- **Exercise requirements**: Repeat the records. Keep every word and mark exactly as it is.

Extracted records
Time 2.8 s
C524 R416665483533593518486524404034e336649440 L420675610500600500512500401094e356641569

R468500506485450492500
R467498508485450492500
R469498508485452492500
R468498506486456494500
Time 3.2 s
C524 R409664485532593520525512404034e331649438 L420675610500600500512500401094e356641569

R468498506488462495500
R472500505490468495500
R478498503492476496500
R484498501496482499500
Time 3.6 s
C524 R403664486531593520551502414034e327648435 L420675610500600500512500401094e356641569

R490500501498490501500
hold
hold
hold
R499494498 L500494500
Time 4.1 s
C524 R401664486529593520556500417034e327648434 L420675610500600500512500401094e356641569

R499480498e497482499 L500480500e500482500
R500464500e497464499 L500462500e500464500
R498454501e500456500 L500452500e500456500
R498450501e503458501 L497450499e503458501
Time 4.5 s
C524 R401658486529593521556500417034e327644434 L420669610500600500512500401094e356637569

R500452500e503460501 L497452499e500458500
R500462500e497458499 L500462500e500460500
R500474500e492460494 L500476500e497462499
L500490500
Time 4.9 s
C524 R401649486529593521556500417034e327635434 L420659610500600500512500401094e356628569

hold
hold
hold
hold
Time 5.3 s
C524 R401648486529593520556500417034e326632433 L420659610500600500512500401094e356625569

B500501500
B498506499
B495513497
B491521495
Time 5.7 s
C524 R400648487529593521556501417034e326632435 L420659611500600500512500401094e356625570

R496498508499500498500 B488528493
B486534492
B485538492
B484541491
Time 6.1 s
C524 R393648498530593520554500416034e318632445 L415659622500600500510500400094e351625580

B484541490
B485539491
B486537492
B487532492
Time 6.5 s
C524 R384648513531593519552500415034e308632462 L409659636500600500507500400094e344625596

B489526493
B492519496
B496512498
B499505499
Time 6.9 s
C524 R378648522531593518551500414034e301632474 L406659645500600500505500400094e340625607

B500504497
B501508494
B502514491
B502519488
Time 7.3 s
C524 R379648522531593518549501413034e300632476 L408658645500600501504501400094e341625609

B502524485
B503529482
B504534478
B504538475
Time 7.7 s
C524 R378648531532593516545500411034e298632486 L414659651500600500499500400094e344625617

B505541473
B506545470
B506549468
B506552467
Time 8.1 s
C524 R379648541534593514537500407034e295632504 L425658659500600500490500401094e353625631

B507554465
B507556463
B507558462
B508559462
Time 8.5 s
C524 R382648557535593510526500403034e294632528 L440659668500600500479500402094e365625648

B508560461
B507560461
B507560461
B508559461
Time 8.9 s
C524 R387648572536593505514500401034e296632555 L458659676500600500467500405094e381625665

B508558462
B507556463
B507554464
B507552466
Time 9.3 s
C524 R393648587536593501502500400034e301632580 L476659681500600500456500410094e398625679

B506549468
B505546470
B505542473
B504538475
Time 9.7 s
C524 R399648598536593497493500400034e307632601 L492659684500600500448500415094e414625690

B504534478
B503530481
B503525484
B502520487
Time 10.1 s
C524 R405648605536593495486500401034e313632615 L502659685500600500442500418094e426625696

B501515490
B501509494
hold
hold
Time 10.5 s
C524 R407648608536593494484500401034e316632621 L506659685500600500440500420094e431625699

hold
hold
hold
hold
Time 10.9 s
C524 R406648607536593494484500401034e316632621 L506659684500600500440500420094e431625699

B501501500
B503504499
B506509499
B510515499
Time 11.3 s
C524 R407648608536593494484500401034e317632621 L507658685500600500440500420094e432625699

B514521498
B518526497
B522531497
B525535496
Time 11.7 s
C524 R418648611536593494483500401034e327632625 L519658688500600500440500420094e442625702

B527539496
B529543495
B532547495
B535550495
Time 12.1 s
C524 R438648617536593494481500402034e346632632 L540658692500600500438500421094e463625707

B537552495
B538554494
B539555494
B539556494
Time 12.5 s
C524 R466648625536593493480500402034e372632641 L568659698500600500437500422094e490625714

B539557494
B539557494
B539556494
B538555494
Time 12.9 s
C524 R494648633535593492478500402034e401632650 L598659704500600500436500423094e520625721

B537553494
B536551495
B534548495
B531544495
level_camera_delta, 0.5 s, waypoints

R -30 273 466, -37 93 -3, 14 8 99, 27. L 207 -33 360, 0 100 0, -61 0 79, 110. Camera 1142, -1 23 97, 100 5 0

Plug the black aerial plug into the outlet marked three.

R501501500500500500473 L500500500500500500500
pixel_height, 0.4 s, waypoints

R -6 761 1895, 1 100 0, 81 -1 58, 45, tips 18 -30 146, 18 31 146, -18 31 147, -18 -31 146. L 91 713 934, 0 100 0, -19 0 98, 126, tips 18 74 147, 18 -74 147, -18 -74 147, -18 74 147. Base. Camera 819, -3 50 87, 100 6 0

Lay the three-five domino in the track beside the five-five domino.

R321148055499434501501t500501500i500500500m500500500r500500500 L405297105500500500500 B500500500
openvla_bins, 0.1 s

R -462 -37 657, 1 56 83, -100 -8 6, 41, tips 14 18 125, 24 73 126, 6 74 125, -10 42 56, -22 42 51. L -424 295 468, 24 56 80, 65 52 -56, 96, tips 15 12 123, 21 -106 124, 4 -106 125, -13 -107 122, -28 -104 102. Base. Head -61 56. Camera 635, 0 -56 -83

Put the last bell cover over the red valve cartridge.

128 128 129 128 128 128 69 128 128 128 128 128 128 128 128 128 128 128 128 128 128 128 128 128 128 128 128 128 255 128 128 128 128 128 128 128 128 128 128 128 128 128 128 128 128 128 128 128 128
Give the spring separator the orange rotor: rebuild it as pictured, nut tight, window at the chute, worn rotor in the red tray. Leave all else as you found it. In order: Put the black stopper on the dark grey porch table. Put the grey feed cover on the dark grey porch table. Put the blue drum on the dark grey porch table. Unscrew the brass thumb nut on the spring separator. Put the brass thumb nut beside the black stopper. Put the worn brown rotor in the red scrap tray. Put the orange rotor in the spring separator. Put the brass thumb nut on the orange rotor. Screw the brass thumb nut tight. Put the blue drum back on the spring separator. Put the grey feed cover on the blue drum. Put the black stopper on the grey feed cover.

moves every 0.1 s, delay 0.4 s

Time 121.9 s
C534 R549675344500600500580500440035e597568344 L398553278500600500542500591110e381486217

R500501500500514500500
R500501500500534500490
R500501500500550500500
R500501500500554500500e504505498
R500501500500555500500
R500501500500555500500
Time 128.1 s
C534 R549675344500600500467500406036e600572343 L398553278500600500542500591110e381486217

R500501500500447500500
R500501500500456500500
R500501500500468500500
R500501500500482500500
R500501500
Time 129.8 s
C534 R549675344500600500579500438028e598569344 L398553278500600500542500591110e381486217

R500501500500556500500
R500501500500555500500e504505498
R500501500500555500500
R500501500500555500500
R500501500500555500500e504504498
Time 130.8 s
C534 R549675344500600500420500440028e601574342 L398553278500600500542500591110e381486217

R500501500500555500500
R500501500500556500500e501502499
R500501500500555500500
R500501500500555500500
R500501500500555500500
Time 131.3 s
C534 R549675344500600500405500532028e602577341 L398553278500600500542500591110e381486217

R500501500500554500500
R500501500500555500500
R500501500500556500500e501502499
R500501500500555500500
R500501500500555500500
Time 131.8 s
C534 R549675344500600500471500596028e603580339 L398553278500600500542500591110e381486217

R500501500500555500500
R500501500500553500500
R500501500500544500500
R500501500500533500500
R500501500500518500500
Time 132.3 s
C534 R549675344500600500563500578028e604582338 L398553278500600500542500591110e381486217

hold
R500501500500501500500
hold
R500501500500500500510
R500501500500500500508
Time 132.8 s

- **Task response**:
Time 2.8 s
C524 R416665483533593518486524404034e336649440 L420675610500600500512500401094e356641569

R468500506485450492500
R467498508485450492500
R469498508485452492500
R468498506486456494500
Time 3.2 s
C524 R409664485532593520525512404034e331649438 L420675610500600500512500401094e356641569

R468498506488462495500
R472500505490468495500
R478498503492476496500
R484498501496482499500
Time 3.6 s
C524 R403664486531593520551502414034e327648435 L420675610500600500512500401094e356641569

R490500501498490501500
hold
hold
hold
R499494498 L500494500
Time 4.1 s
C524 R401664486529593520556500417034e327648434 L420675610500600500512500401094e356641569

R499480498e497482499 L500480500e500482500
R500464500e497464499 L500462500e500464500
R498454501e500456500 L500452500e500456500
R498450501e503458501 L497450499e503458501
Time 4.5 s
C524 R401658486529593521556500417034e327644434 L420669610500600500512500401094e356637569

R500452500e503460501 L497452499e500458500
R500462500e497458499 L500462500e500460500
R500474500e492460494 L500476500e497462499
L500490500
Time 4.9 s
C524 R401649486529593521556500417034e327635434 L420659610500600500512500401094e356628569

hold
hold
hold
hold
Time 5.3 s
C524 R401648486529593520556500417034e326632433 L420659610500600500512500401094e356625569

B500501500
B498506499
B495513497
B491521495
Time 5.7 s
C524 R400648487529593521556501417034e326632435 L420659611500600500512500401094e356625570

R496498508499500498500 B488528493
B486534492
B485538492
B484541491
Time 6.1 s
C524 R393648498530593520554500416034e318632445 L415659622500600500510500400094e351625580

B484541490
B485539491
B486537492
B487532492
Time 6.5 s
C524 R384648513531593519552500415034e308632462 L409659636500600500507500400094e344625596

B489526493
B492519496
B496512498
B499505499
Time 6.9 s
C524 R378648522531593518551500414034e301632474 L406659645500600500505500400094e340625607

B500504497
B501508494
B502514491
B502519488
Time 7.3 s
C524 R379648522531593518549501413034e300632476 L408658645500600501504501400094e341625609

B502524485
B503529482
B504534478
B504538475
Time 7.7 s
C524 R378648531532593516545500411034e298632486 L414659651500600500499500400094e344625617

B505541473
B506545470
B506549468
B506552467
Time 8.1 s
C524 R379648541534593514537500407034e295632504 L425658659500600500490500401094e353625631

B507554465
B507556463
B507558462
B508559462
Time 8.5 s
C524 R382648557535593510526500403034e294632528 L440659668500600500479500402094e365625648

B508560461
B507560461
B507560461
B508559461
Time 8.9 s
C524 R387648572536593505514500401034e296632555 L458659676500600500467500405094e381625665

B508558462
B507556463
B507554464
B507552466
Time 9.3 s
C524 R393648587536593501502500400034e301632580 L476659681500600500456500410094e398625679

B506549468
B505546470
B505542473
B504538475
Time 9.7 s
C524 R399648598536593497493500400034e307632601 L492659684500600500448500415094e414625690

B504534478
B503530481
B503525484
B502520487
Time 10.1 s
C524 R405648605536593495486500401034e313632615 L502659685500600500442500418094e426625696

B501515490
B501509494
hold
hold
Time 10.5 s
C524 R407648608536593494484500401034e316632621 L506659685500600500440500420094e431625699

hold
hold
hold
hold
Time 10.9 s
C524 R406648607536593494484500401034e316632621 L506659684500600500440500420094e431625699

B501501500
B503504499
B506509499
B510515499
Time 11.3 s
C524 R407648608536593494484500401034e317632621 L507658685500600500440500420094e432625699

B514521498
B518526497
B522531497
B525535496
Time 11.7 s
C524 R418648611536593494483500401034e327632625 L519658688500600500440500420094e442625702

B527539496
B529543495
B532547495
B535550495
Time 12.1 s
C524 R438648617536593494481500402034e346632632 L540658692500600500438500421094e463625707

B537552495
B538554494
B539555494
B539556494
Time 12.5 s
C524 R466648625536593493480500402034e372632641 L568659698500600500437500422094e490625714

B539557494
B539557494
B539556494
B538555494
Time 12.9 s
C524 R494648633535593492478500402034e401632650 L598659704500600500436500423094e520625721

B537553494
B536551495
B534548495
B531544495
level_camera_delta, 0.5 s, waypoints

R -30 273 466, -37 93 -3, 14 8 99, 27. L 207 -33 360, 0 100 0, -61 0 79, 110. Camera 1142, -1 23 97, 100 5 0

Plug the black aerial plug into the outlet marked three.

R501501500500500500473 L500500500500500500500
pixel_height, 0.4 s, waypoints

R -6 761 1895, 1 100 0, 81 -1 58, 45, tips 18 -30 146, 18 31 146, -18 31 147, -18 -31 146. L 91 713 934, 0 100 0, -19 0 98, 126, tips 18 74 147, 18 -74 147, -18 -74 147, -18 74 147. Base. Camera 819, -3 50 87, 100 6 0

Lay the three-five domino in the track beside the five-five domino.

R321148055499434501501t500501500i500500500m500500500r500500500 L405297105500500500500 B500500500
openvla_bins, 0.1 s

R -462 -37 657, 1 56 83, -100 -8 6, 41, tips 14 18 125, 24 73 126, 6 74 125, -10 42 56, -22 42 51. L -424 295 468, 24 56 80, 65 52 -56, 96, tips 15 12 123, 21 -106 124, 4 -106 125, -13 -107 122, -28 -104 102. Base. Head -61 56. Camera 635, 0 -56 -83

Put the last bell cover over the red valve cartridge.

128 128 129 128 128 128 69 128 128 128 128 128 128 128 128 128 128 128 128 128 128 128 128 128 128 128 128 128 255 128 128 128 128 128 128 128 128 128 128 128 128 128 128 128 128 128 128 128 128
Give the spring separator the orange rotor: rebuild it as pictured, nut tight, window at the chute, worn rotor in the red tray. Leave all else as you found it. In order: Put the black stopper on the dark grey porch table. Put the grey feed cover on the dark grey porch table. Put the blue drum on the dark grey porch table. Unscrew the brass thumb nut on the spring separator. Put the brass thumb nut beside the black stopper. Put the worn brown rotor in the red scrap tray. Put the orange rotor in the spring separator. Put the brass thumb nut on the orange rotor. Screw the brass thumb nut tight. Put the blue drum back on the spring separator. Put the grey feed cover on the blue drum. Put the black stopper on the grey feed cover.

moves every 0.1 s, delay 0.4 s

Time 121.9 s
C534 R549675344500600500580500440035e597568344 L398553278500600500542500591110e381486217

R500501500500514500500
R500501500500534500490
R500501500500550500500
R500501500500554500500e504505498
R500501500500555500500
R500501500500555500500
Time 128.1 s
C534 R549675344500600500467500406036e600572343 L398553278500600500542500591110e381486217

R500501500500447500500
R500501500500456500500
R500501500500468500500
R500501500500482500500
R500501500
Time 129.8 s
C534 R549675344500600500579500438028e598569344 L398553278500600500542500591110e381486217

R500501500500556500500
R500501500500555500500e504505498
R500501500500555500500
R500501500500555500500
R500501500500555500500e504504498
Time 130.8 s
C534 R549675344500600500420500440028e601574342 L398553278500600500542500591110e381486217

R500501500500555500500
R500501500500556500500e501502499
R500501500500555500500
R500501500500555500500
R500501500500555500500
Time 131.3 s
C534 R549675344500600500405500532028e602577341 L398553278500600500542500591110e381486217

R500501500500554500500
R500501500500555500500
R500501500500556500500e501502499
R500501500500555500500
R500501500500555500500
Time 131.8 s
C534 R549675344500600500471500596028e603580339 L398553278500600500542500591110e381486217

R500501500500555500500
R500501500500553500500
R500501500500544500500
R500501500500533500500
R500501500500518500500
Time 132.3 s
C534 R549675344500600500563500578028e604582338 L398553278500600500542500591110e381486217

hold
R500501500500501500500
hold
R500501500500500500510
R500501500500500500508
Time 132.8 s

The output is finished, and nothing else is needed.